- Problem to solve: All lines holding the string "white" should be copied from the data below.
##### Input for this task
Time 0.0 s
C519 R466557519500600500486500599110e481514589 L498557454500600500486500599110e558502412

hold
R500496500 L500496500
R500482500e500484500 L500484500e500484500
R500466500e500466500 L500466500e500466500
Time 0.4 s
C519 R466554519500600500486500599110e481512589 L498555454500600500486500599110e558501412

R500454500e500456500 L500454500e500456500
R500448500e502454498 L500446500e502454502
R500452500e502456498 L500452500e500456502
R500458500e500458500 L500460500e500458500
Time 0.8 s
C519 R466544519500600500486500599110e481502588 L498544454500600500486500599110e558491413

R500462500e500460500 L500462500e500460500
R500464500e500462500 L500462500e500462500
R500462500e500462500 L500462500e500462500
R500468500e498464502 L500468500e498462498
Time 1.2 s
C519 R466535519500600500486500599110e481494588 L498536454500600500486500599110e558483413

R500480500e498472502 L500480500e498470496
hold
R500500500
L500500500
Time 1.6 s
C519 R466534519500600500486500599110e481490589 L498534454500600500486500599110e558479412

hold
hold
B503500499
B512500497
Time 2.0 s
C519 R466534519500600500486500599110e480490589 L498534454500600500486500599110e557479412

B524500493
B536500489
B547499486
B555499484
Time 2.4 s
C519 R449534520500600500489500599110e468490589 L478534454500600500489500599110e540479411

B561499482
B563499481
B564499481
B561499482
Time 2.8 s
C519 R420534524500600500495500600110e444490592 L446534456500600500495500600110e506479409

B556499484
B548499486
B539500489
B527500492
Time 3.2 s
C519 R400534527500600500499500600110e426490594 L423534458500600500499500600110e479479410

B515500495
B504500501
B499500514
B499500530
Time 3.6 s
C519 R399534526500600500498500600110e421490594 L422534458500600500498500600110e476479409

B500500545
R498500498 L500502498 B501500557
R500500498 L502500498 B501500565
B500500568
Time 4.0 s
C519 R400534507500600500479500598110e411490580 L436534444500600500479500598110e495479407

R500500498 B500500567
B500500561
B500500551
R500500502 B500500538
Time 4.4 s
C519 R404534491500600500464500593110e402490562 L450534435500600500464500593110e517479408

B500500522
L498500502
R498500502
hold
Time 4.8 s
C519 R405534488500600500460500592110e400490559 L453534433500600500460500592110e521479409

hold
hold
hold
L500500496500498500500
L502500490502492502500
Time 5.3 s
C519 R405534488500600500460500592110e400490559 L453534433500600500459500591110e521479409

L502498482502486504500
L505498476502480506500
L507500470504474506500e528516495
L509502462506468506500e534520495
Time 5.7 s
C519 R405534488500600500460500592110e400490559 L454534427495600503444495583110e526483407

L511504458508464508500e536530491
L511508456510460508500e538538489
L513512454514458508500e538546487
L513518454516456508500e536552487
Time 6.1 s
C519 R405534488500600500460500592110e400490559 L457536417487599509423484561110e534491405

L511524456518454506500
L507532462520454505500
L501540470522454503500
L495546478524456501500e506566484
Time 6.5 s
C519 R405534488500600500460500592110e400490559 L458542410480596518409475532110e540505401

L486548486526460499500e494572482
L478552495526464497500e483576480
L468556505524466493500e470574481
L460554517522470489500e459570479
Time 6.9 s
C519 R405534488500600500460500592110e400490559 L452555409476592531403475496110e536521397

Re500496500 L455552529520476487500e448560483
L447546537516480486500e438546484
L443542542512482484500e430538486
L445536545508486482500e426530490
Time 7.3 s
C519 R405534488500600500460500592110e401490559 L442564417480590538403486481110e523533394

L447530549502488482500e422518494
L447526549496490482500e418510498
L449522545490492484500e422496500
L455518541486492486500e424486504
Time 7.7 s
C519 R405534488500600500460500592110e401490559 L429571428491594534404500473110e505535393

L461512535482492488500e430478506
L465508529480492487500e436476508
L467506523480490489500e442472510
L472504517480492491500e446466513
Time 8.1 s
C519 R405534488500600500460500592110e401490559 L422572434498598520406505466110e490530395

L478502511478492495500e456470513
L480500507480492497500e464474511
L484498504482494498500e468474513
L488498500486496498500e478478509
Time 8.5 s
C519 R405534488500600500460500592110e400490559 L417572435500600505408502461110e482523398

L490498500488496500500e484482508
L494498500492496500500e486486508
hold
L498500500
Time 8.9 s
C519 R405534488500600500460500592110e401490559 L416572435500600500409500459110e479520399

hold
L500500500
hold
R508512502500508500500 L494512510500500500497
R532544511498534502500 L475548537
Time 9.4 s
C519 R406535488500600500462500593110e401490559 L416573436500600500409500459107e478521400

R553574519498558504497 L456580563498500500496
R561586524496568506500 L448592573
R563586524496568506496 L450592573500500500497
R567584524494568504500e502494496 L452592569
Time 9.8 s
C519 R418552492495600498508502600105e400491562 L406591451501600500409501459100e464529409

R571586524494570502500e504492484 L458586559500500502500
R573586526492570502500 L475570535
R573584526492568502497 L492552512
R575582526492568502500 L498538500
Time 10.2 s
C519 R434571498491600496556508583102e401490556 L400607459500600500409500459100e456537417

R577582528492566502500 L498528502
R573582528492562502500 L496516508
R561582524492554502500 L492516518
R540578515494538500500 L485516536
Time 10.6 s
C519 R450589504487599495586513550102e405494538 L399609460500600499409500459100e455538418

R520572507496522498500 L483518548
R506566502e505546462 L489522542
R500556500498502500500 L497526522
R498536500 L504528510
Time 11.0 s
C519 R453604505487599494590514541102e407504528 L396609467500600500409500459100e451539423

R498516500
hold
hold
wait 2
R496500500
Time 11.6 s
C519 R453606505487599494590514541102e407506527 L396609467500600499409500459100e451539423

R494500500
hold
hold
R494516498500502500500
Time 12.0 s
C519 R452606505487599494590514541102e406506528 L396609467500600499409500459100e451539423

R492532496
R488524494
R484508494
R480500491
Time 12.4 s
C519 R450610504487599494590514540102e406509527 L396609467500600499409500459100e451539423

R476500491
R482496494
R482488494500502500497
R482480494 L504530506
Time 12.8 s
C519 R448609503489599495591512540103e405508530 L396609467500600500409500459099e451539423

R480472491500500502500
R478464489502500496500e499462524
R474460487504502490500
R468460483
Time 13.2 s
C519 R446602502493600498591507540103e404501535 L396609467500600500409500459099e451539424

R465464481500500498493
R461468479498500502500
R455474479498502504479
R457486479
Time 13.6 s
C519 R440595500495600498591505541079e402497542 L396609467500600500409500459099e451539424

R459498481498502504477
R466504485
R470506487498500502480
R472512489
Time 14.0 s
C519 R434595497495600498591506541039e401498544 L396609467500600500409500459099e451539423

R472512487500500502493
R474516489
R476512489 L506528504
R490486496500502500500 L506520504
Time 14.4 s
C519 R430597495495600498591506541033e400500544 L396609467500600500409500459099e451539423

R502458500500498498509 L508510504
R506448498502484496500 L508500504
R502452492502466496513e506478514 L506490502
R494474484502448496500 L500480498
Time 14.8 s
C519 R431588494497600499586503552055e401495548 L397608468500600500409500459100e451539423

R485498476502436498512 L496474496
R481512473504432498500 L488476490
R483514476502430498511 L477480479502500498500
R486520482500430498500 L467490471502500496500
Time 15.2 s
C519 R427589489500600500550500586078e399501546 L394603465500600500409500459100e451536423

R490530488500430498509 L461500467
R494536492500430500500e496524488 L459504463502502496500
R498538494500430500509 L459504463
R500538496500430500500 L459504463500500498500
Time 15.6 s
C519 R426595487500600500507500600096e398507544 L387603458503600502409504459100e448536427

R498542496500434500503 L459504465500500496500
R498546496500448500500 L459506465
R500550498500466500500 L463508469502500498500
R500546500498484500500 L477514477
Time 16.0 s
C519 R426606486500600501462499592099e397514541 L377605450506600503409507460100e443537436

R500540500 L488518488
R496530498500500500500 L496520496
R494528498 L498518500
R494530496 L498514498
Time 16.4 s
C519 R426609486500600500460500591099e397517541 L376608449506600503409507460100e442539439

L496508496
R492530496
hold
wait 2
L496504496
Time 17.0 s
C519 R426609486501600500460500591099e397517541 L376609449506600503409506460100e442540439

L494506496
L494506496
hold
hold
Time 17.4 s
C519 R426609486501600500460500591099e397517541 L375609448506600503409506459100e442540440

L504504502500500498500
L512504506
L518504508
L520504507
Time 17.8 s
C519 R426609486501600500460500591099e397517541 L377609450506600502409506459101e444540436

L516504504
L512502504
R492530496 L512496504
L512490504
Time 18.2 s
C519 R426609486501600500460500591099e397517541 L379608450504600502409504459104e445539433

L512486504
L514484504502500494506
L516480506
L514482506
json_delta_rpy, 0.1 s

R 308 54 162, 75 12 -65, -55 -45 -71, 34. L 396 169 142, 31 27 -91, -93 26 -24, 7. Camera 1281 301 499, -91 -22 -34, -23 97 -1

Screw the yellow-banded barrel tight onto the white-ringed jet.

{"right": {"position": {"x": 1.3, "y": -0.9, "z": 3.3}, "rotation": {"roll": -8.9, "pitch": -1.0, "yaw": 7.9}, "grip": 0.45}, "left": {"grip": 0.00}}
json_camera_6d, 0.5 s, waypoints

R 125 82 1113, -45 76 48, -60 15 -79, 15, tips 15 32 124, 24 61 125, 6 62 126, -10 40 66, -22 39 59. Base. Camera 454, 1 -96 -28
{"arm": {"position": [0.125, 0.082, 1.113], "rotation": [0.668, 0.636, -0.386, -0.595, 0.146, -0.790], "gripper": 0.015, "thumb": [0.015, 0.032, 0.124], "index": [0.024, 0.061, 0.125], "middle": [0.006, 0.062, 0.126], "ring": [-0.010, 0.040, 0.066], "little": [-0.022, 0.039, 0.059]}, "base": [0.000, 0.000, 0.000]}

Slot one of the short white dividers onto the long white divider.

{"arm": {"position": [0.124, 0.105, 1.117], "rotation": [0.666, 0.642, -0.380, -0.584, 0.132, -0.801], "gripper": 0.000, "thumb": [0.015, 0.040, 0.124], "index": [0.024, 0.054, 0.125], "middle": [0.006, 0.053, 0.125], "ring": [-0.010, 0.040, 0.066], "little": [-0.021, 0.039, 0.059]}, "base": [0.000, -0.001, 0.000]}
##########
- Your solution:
Screw the yellow-banded barrel tight onto the white-ringed jet.
Slot one of the short white dividers onto the long white divider.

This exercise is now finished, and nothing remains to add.